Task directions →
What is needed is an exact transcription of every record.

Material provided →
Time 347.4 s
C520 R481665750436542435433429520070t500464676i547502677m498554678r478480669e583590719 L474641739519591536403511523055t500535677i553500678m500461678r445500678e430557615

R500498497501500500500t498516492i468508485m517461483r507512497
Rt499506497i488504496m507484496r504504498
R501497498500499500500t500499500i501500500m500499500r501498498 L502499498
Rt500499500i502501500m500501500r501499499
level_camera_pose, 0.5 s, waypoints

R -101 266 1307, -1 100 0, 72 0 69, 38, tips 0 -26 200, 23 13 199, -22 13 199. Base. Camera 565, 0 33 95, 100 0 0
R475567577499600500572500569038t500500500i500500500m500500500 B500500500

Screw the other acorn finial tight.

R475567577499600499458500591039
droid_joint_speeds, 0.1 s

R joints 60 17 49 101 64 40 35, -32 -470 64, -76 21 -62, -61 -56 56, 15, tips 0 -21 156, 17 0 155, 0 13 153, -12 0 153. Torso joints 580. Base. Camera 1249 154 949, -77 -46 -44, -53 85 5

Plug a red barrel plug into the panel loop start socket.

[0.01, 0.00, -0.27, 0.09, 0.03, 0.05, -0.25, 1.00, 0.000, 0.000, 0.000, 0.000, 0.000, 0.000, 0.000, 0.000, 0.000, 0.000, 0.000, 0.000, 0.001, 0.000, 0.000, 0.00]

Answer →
Time 347.4 s
C520 R481665750436542435433429520070t500464676i547502677m498554678r478480669e583590719 L474641739519591536403511523055t500535677i553500678m500461678r445500678e430557615

R500498497501500500500t498516492i468508485m517461483r507512497
Rt499506497i488504496m507484496r504504498
R501497498500499500500t500499500i501500500m500499500r501498498 L502499498
Rt500499500i502501500m500501500r501499499
level_camera_pose, 0.5 s, waypoints

R -101 266 1307, -1 100 0, 72 0 69, 38, tips 0 -26 200, 23 13 199, -22 13 199. Base. Camera 565, 0 33 95, 100 0 0
R475567577499600500572500569038t500500500i500500500m500500500 B500500500

Screw the other acorn finial tight.

R475567577499600499458500591039
droid_joint_speeds, 0.1 s

R joints 60 17 49 101 64 40 35, -32 -470 64, -76 21 -62, -61 -56 56, 15, tips 0 -21 156, 17 0 155, 0 13 153, -12 0 153. Torso joints 580. Base. Camera 1249 154 949, -77 -46 -44, -53 85 5

Plug a red barrel plug into the panel loop start socket.

[0.01, 0.00, -0.27, 0.09, 0.03, 0.05, -0.25, 1.00, 0.000, 0.000, 0.000, 0.000, 0.000, 0.000, 0.000, 0.000, 0.000, 0.000, 0.000, 0.000, 0.001, 0.000, 0.000, 0.00]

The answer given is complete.